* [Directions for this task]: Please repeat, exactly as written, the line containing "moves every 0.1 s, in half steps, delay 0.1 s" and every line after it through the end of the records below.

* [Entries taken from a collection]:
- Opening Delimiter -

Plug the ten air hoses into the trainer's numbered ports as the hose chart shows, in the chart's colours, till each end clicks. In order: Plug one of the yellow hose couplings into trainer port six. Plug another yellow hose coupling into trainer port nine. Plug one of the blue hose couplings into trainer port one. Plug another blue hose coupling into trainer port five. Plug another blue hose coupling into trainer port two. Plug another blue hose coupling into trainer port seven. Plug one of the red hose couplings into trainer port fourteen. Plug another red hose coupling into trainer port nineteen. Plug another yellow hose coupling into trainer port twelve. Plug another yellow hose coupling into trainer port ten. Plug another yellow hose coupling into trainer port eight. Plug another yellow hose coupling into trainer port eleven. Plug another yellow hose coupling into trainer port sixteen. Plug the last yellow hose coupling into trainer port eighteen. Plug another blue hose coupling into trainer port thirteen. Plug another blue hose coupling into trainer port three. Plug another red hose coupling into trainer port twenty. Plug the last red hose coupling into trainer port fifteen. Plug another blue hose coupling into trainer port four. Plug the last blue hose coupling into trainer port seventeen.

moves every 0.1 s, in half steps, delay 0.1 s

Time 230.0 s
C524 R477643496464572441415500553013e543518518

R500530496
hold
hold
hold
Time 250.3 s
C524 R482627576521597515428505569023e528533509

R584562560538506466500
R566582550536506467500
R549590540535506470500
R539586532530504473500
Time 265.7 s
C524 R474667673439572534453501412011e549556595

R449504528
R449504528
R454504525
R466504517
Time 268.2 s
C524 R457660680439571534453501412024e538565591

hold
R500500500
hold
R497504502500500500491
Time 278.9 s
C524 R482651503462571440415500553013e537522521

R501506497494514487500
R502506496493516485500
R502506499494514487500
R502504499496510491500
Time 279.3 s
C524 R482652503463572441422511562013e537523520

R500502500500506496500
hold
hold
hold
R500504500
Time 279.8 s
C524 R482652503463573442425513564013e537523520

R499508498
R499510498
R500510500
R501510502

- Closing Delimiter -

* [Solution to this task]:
moves every 0.1 s, in half steps, delay 0.1 s

Time 230.0 s
C524 R477643496464572441415500553013e543518518

R500530496
hold
hold
hold
Time 250.3 s
C524 R482627576521597515428505569023e528533509

R584562560538506466500
R566582550536506467500
R549590540535506470500
R539586532530504473500
Time 265.7 s
C524 R474667673439572534453501412011e549556595

R449504528
R449504528
R454504525
R466504517
Time 268.2 s
C524 R457660680439571534453501412024e538565591

hold
R500500500
hold
R497504502500500500491
Time 278.9 s
C524 R482651503462571440415500553013e537522521

R501506497494514487500
R502506496493516485500
R502506499494514487500
R502504499496510491500
Time 279.3 s
C524 R482652503463572441422511562013e537523520

R500502500500506496500
hold
hold
hold
R500504500
Time 279.8 s
C524 R482652503463573442425513564013e537523520

R499508498
R499510498
R500510500
R501510502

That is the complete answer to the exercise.